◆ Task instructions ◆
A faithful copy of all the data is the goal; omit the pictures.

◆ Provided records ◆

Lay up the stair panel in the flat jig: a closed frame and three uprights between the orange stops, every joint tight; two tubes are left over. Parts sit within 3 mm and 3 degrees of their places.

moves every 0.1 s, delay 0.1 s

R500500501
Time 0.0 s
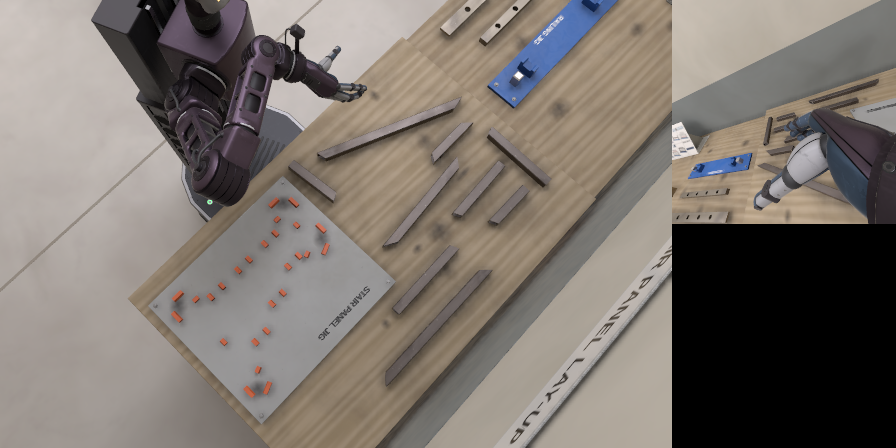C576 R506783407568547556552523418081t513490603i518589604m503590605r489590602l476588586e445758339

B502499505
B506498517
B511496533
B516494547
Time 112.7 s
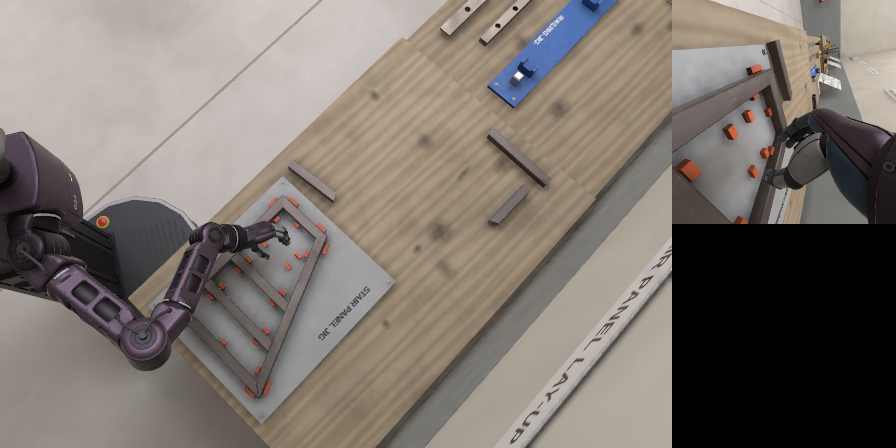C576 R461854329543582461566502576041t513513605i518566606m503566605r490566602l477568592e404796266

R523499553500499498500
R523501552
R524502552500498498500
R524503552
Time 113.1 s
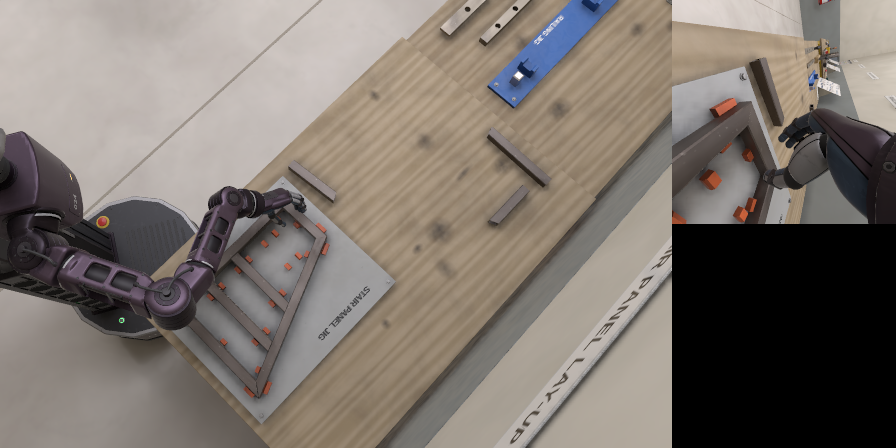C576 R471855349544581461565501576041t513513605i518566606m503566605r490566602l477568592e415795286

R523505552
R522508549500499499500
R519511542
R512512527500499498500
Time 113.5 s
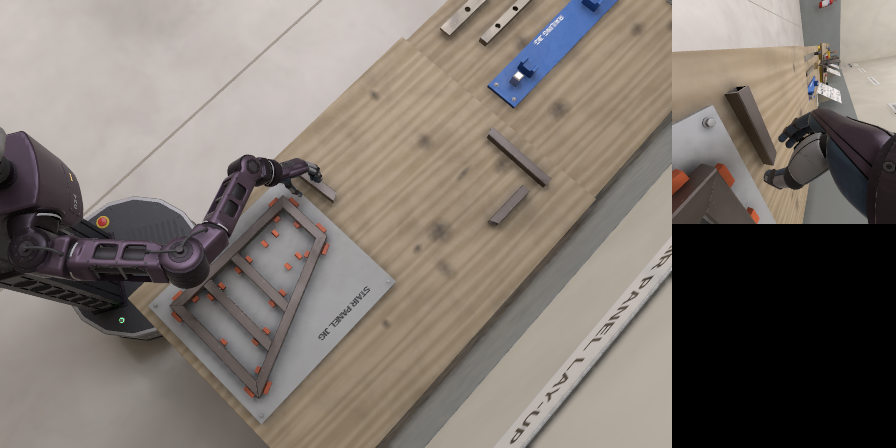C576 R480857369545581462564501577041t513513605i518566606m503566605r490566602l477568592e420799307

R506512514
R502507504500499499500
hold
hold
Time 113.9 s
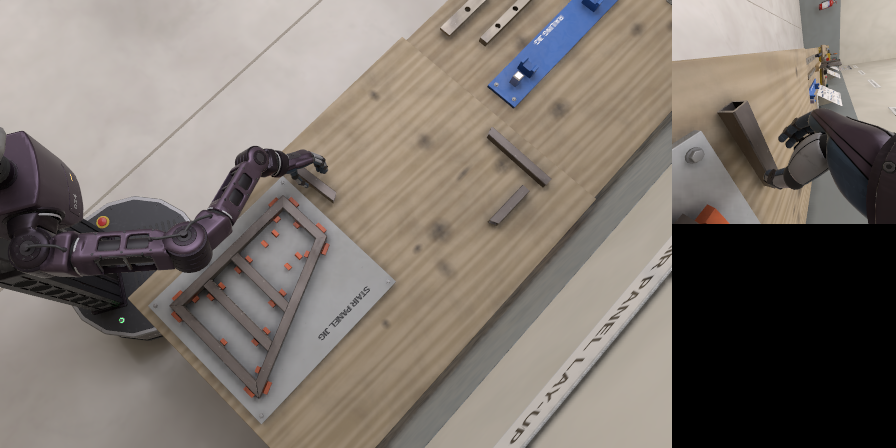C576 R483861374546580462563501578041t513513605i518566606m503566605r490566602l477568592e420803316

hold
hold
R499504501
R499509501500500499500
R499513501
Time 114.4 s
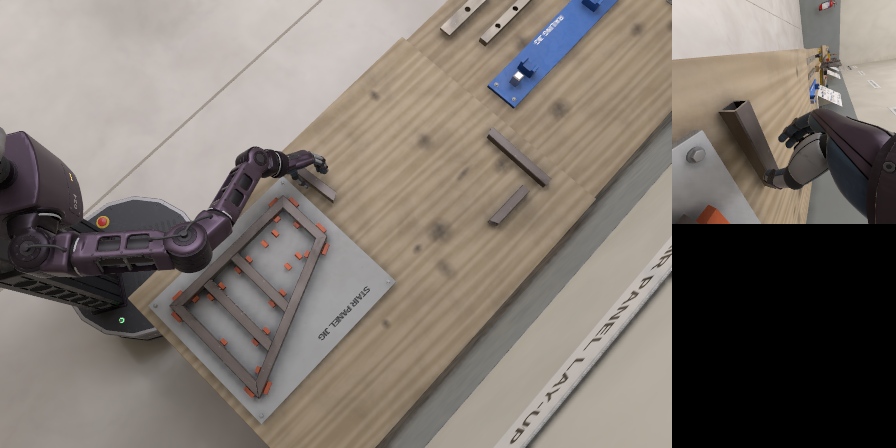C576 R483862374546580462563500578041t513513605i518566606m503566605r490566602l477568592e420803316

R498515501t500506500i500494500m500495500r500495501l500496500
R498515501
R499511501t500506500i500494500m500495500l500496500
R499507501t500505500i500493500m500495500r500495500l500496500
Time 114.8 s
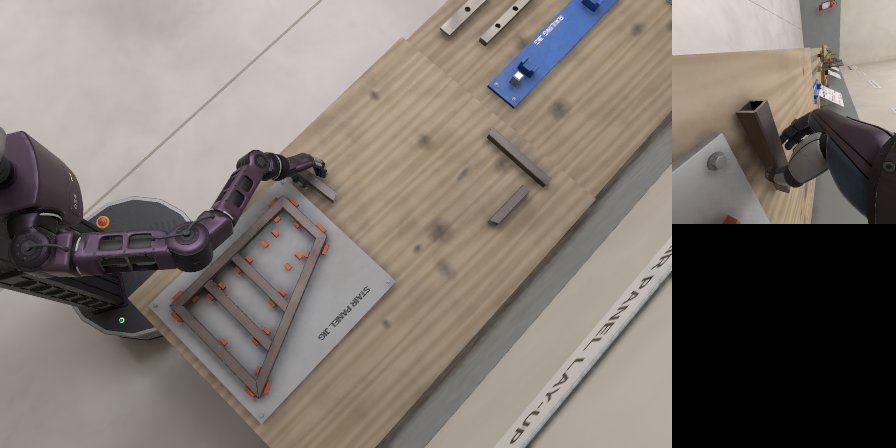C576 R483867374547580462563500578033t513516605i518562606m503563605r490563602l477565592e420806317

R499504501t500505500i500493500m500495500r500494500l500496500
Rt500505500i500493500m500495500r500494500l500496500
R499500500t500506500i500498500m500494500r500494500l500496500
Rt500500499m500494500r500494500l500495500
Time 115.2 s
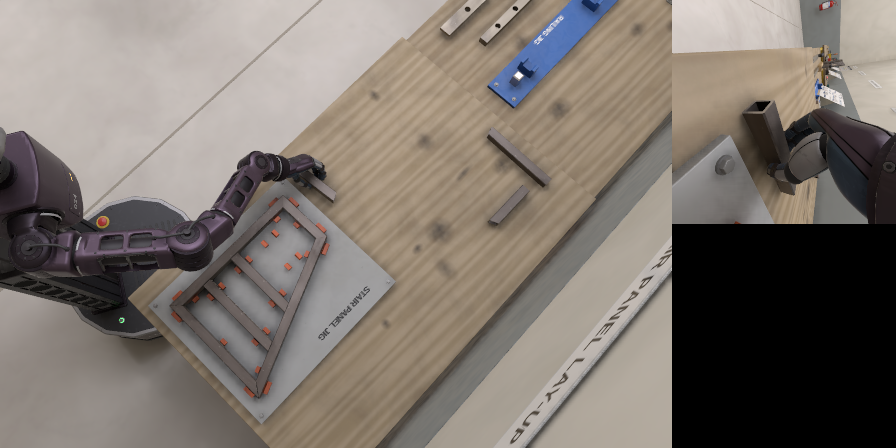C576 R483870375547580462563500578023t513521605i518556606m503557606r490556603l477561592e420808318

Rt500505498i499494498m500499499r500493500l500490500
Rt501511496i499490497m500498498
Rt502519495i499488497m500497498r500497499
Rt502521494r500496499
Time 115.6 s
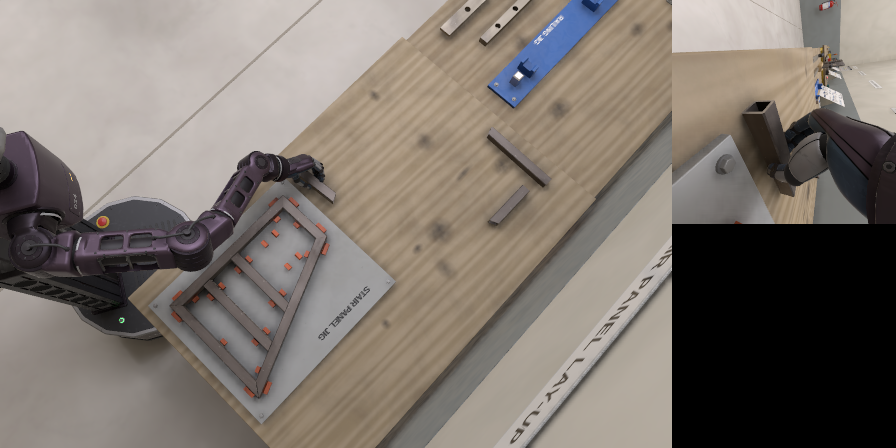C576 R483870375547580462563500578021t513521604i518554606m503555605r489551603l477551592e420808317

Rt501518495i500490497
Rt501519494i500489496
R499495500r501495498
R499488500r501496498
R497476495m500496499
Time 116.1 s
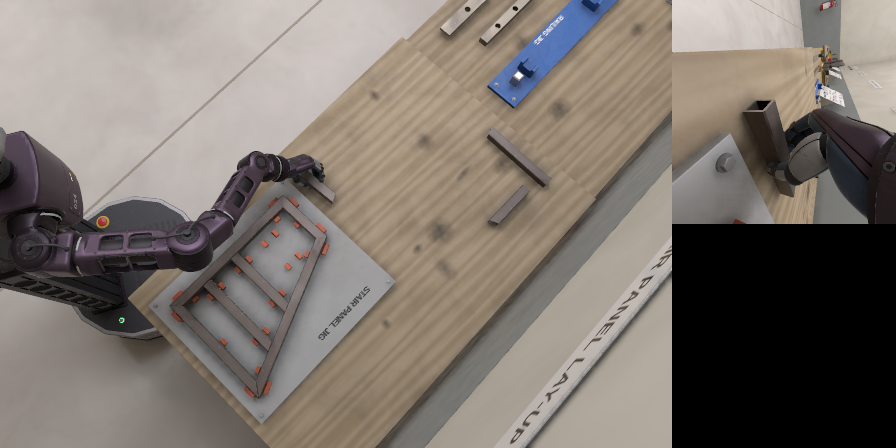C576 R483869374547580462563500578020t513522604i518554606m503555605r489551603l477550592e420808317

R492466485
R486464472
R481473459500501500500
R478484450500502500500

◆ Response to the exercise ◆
Lay up the stair panel in the flat jig: a closed frame and three uprights between the orange stops, every joint tight; two tubes are left over. Parts sit within 3 mm and 3 degrees of their places.

moves every 0.1 s, delay 0.1 s

R500500501
Time 0.0 s
C576 R506783407568547556552523418081t513490603i518589604m503590605r489590602l476588586e445758339

B502499505
B506498517
B511496533
B516494547
Time 112.7 s
C576 R461854329543582461566502576041t513513605i518566606m503566605r490566602l477568592e404796266

R523499553500499498500
R523501552
R524502552500498498500
R524503552
Time 113.1 s
C576 R471855349544581461565501576041t513513605i518566606m503566605r490566602l477568592e415795286

R523505552
R522508549500499499500
R519511542
R512512527500499498500
Time 113.5 s
C576 R480857369545581462564501577041t513513605i518566606m503566605r490566602l477568592e420799307

R506512514
R502507504500499499500
hold
hold
Time 113.9 s
C576 R483861374546580462563501578041t513513605i518566606m503566605r490566602l477568592e420803316

hold
hold
R499504501
R499509501500500499500
R499513501
Time 114.4 s
C576 R483862374546580462563500578041t513513605i518566606m503566605r490566602l477568592e420803316

R498515501t500506500i500494500m500495500r500495501l500496500
R498515501
R499511501t500506500i500494500m500495500l500496500
R499507501t500505500i500493500m500495500r500495500l500496500
Time 114.8 s
C576 R483867374547580462563500578033t513516605i518562606m503563605r490563602l477565592e420806317

R499504501t500505500i500493500m500495500r500494500l500496500
Rt500505500i500493500m500495500r500494500l500496500
R499500500t500506500i500498500m500494500r500494500l500496500
Rt500500499m500494500r500494500l500495500
Time 115.2 s
C576 R483870375547580462563500578023t513521605i518556606m503557606r490556603l477561592e420808318

Rt500505498i499494498m500499499r500493500l500490500
Rt501511496i499490497m500498498
Rt502519495i499488497m500497498r500497499
Rt502521494r500496499
Time 115.6 s
C576 R483870375547580462563500578021t513521604i518554606m503555605r489551603l477551592e420808317

Rt501518495i500490497
Rt501519494i500489496
R499495500r501495498
R499488500r501496498
R497476495m500496499
Time 116.1 s
C576 R483869374547580462563500578020t513522604i518554606m503555605r489551603l477550592e420808317

R492466485
R486464472
R481473459500501500500
R478484450500502500500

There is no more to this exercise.